The Middle Class of Business: Building Enduring Ventures
Silicon Valley exhorts entrepreneurs to supersize their dreams: Have a crackerjack idea with disruptive potential, raise lots of funding from investors, scale up rapidly and hit a billion-dollar valuation.
Awash in stories of “unicorns” and “gazelles” — the rare high-tech high-growth firms that capture the headlines — many founders chase the dream of launching the next Stripe or Instacart.
“But is that the only dream worth having?” asks Darden Professor Saras Sarasvathy, a leading expert on the cognitive basis for high-performance entrepreneurship and the 2022 winner of the Global Award for Entrepreneurship Research from the Swedish Entrepreneurship Forum.
“In a business school,” says Sarasvathy, “we shouldn’t just be teaching high-growth, high-technology entrepreneurship. We should be teaching students how to build a middle class of business — companies that last long enough to give an entrepreneur a good life but also create jobs, foster robust communities and create value for multiple stakeholders.”
Defining the Middle Class of Business
Sarasvathy has coined the term “middle class of business” to describe companies that grow and endure over time but don’t grow very large in size.
In her paper “The Middle Class of Business: Endurance as a Dependent Variable in Entrepreneurship,” published in Entrepreneurship Theory and Practice, Sarasvathy defines the category as ventures that have between five and 300 employees and profitably survive for at least 16 years.
Even though firms that endure for 16 years or more have slower growth than younger firms, they actually employ the most people, studies show.
“If we aim to spur job creation and economic development,” says Sarasvathy, “endurance over time is a better predictor than size. That’s one reason we should foster the development of a middle class of business.”
The question is how.
Teaching Entrepreneurship Like We Teach Science
Sarasvathy, along with Professor Sankaran Venkataraman, has long believed in teaching entrepreneurship the way we teach science — to everyone who has access to education. As she puts it, “Today, we teach the scientific method not only to potential scientists in professional schools but to everyone, starting at an early age, as an essential mindset and skill.”
According to Sarasvathy, teaching science to everyone who had access to education spurred technological progress, which increased productivity. “For the first time in history, a large swath of society was able to earn enough money to escape poverty,” says Sarasvathy. “This led to the emergence of the middle class, defined by income.”
In her paper, Sarasvathy draws a historical parallel. She argues that, just as the introduction of science education to all fostered the rise of the middle class, the introduction of entrepreneurship education to all would spur the rise of a middle class of businesses.
“When we start teaching entrepreneurship to everyone as a necessary skill,” argues Sarasvathy, “people will be more entrepreneurial — not only in starting companies but also in solving problems in their lives and in the world. People won’t be necessarily starting more companies; they’ll be building better ones that endure for longer than average periods of time and create more value.”
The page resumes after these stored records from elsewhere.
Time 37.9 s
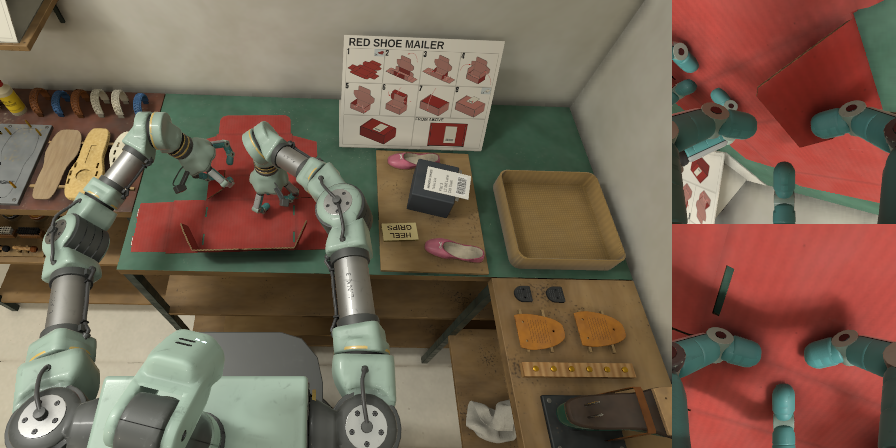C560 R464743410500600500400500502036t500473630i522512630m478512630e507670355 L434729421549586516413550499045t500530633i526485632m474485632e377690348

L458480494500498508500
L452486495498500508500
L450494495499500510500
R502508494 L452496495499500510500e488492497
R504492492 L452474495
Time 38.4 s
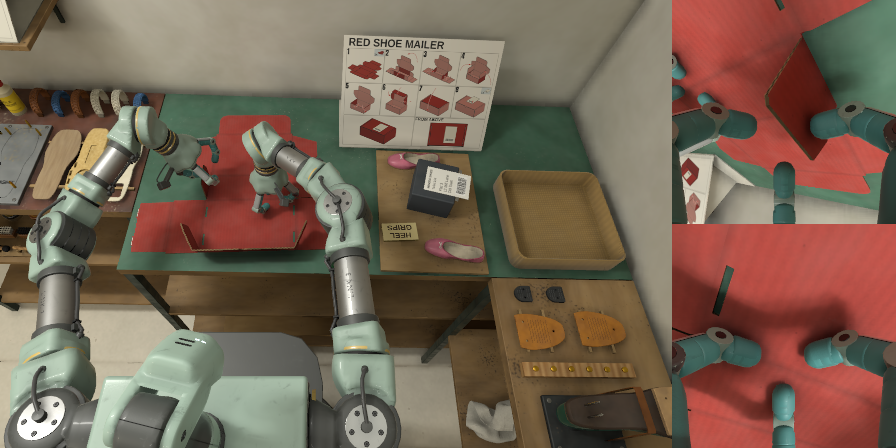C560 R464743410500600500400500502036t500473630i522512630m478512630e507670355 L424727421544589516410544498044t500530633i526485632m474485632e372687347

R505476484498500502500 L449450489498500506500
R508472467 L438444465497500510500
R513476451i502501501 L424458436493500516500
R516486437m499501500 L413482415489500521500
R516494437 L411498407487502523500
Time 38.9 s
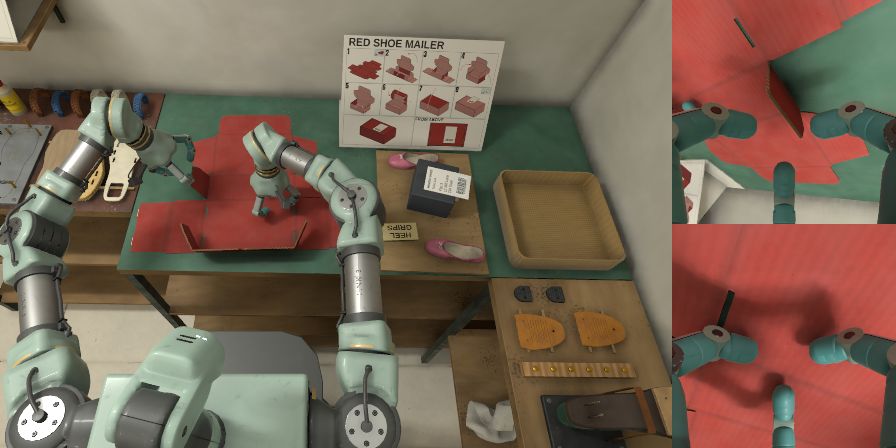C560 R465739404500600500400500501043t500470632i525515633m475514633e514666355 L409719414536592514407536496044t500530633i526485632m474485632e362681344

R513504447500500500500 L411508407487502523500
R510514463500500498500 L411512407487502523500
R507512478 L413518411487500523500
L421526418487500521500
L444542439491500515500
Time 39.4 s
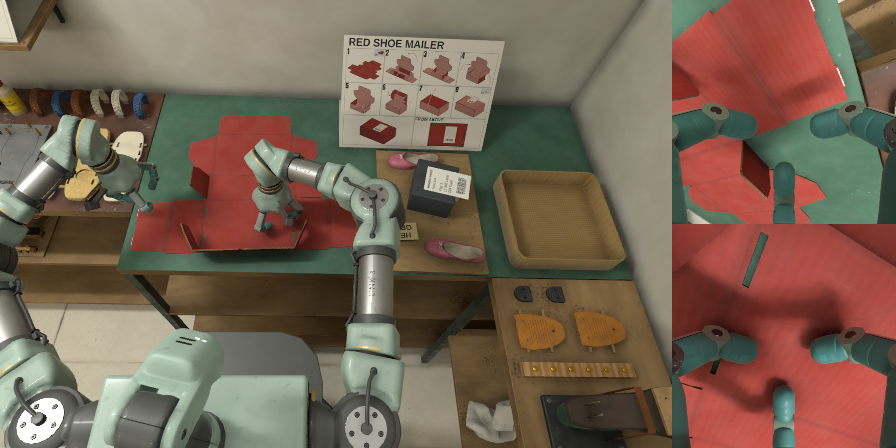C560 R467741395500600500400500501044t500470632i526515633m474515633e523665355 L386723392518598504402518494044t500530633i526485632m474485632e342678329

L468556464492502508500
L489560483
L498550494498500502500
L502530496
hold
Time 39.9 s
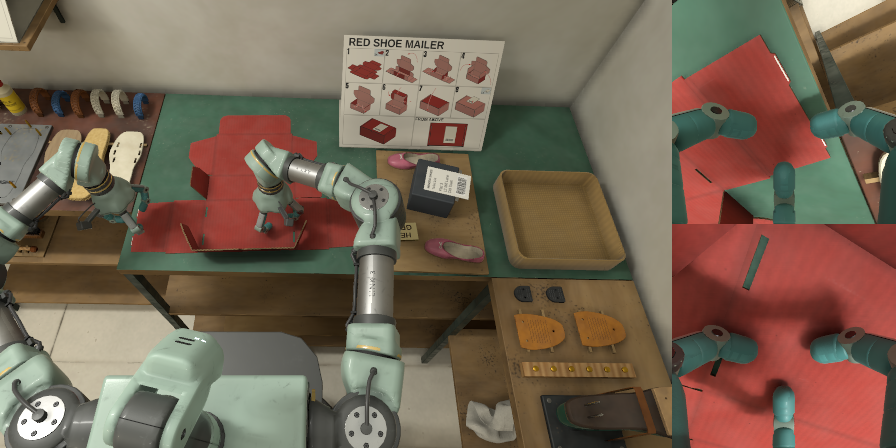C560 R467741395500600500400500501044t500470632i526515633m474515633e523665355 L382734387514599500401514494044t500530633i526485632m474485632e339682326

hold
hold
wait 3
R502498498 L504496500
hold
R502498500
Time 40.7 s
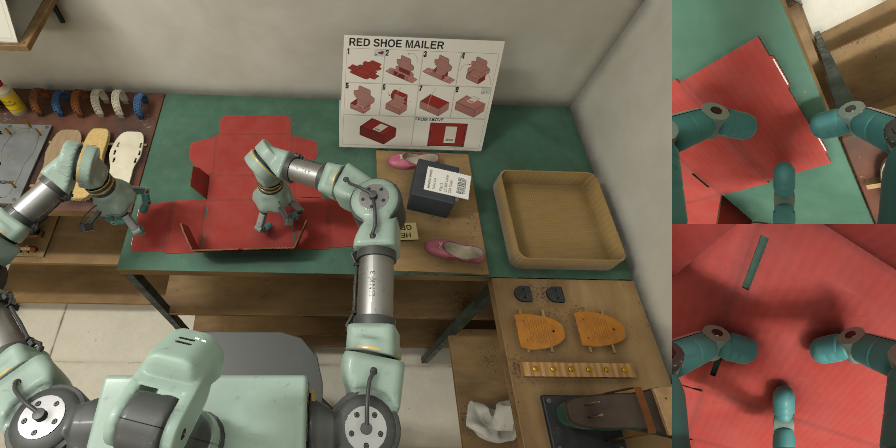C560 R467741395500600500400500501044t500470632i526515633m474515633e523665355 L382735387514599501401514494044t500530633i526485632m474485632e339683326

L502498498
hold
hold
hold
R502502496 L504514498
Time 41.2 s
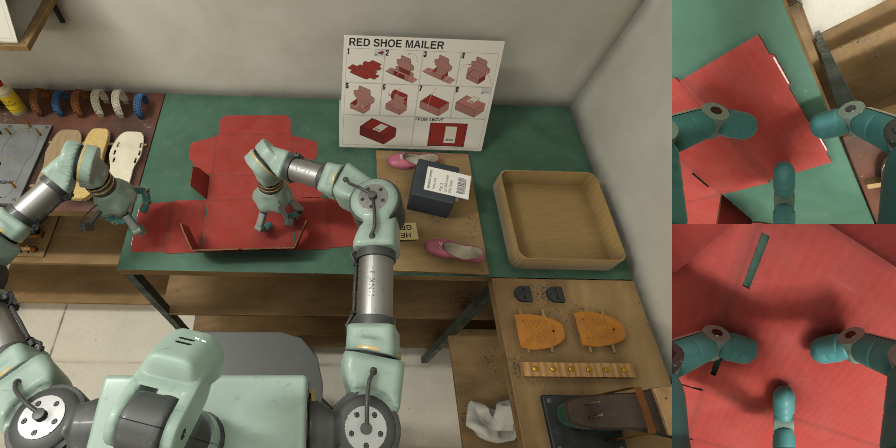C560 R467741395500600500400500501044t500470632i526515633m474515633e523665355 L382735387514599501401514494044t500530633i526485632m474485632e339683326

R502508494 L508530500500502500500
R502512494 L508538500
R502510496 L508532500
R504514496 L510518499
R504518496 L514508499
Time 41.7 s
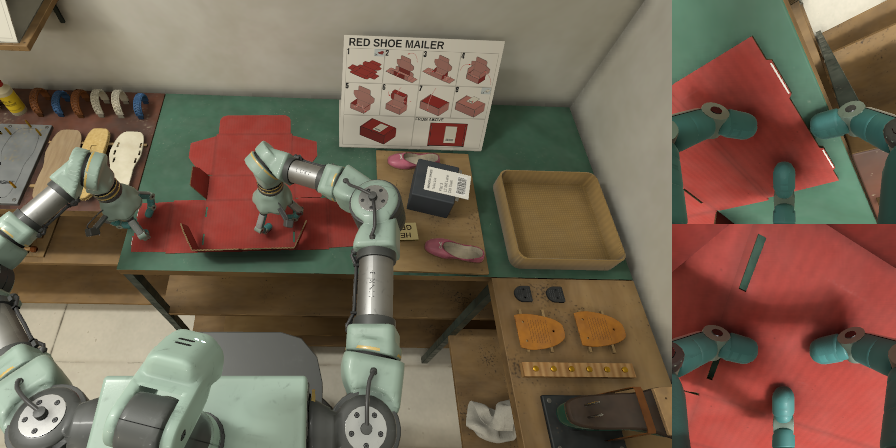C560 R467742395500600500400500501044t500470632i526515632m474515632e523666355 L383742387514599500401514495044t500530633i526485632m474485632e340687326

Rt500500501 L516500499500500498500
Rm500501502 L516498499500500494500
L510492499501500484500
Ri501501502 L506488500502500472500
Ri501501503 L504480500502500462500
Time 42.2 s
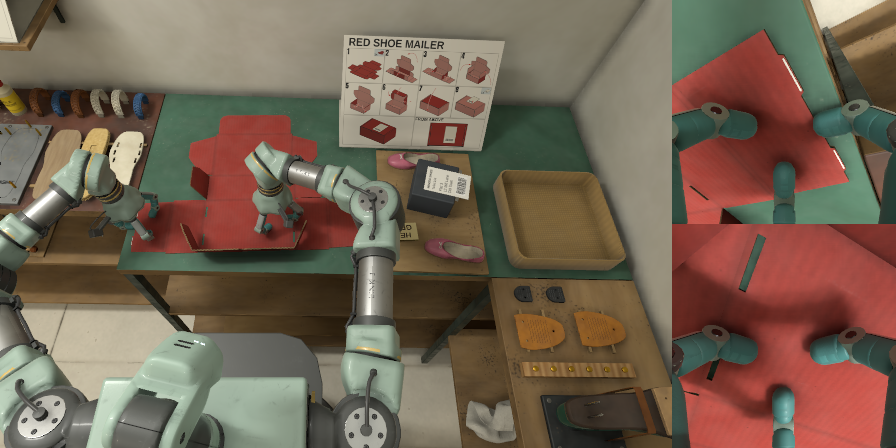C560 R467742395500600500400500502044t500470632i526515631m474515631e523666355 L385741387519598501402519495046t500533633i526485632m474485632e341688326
Developing the Entrepreneurial Method
But can entrepreneurship be taught? If you ask Sarasvathy, who’s been teaching it at Darden since 2004, the answer is a resounding yes.
In fact, Sarasvathy pioneered the framing of entrepreneurship as a method à la the scientific method in her groundbreaking book Effectuation: Elements of Entrepreneurial Expertise. She further developed the concept in “Entrepreneurship as Method: Open Questions for an Entrepreneurial Future,” a 2011 article co-authored with Venkataraman and published in Entrepreneurship Theory and Practice.
The cornerstone of the entrepreneurial method is effectuation — the unique logic expert entrepreneurs use to build successful companies. Sarasvathy discovered this logic, which she distilled into teachable principles, in the late 1990s as a result of in-depth studies of how expert entrepreneurs think, act and make decisions in the initial stages of venture creation.
Effectuation is rooted in nonpredictive control. “Instead of trying to predict the future in order to control it, which is thinking causally,” says Sarasvathy, “expert entrepreneurs know from experience that if they control certain things in the present, they can create the future. That is thinking effectually.”
Unleashing the Human Potential
The Silicon Valley model of entrepreneurship has captured the imagination of the public, and many founders want to emulate it, despite the fact that it reflects only a sliver of startups.
“Most startups are not VC-backed, high-growth ventures,” says Sarasvathy, who encourages her students to build enduring businesses instead. She also encourages them to have a more expansive view of entrepreneurship and its possibilities.
“Entrepreneurship is not just coming up with an idea and starting a business,” says Sarasvathy. “It’s much more than that. Entrepreneurship itself is a method to build not just companies but also a better world. It’s a method to unleash the human potential to create new ends and the means to attain them.”
This article was developed with the support of Darden’s Batten Institute, at which Gosia Glinska is associate director of thought leadership.